De Romeinse keizer Galerius leed aan koudvuur, waardoor hij verschrikkelijk stonk. Op een illustratie in het middeleeuwse werk ‘Decamerone’ van Boccaccio zie je dat er bij Galerius aderlating wordt toegepast met bloedzuigers.

© SPL

Eind 19e eeuw boetten bloedzuigers en aderlaten flink aan popu­lariteit in.

Grote medische doorbraken als de ontdekking van bacteriën leidden tot betere inzichten.

En hoewel sommige artsen begin 20e eeuw zelfs nog stug volhielden dat aderlaten goed was, kwam er zo een eind aan 2500 jaar van bloedige medische fouten.

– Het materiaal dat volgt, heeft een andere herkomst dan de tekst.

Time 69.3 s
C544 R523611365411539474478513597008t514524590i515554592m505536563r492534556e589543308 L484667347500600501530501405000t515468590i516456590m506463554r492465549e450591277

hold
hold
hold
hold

In een bloedmonster vindt een arts de kleinste stoffen in het bloed.

© science photo library

Huidige status: Bloed zegt veel over het lichaam

Vroeger tapten artsen veel bloed af bij patiënten.

Nu nemen ze een beetje bloed af om de inhoud te onderzoeken. Eén staal bevat miljoenen eiwitten, vetten en celresten vanuit het hele lichaam.

Die stoffen fungeren als sporen in de bloedbaan.

Zo brengen zogeheten biomarkers verschillende vormen van kanker aan het licht en leiden ze artsen naar de juiste behandeling.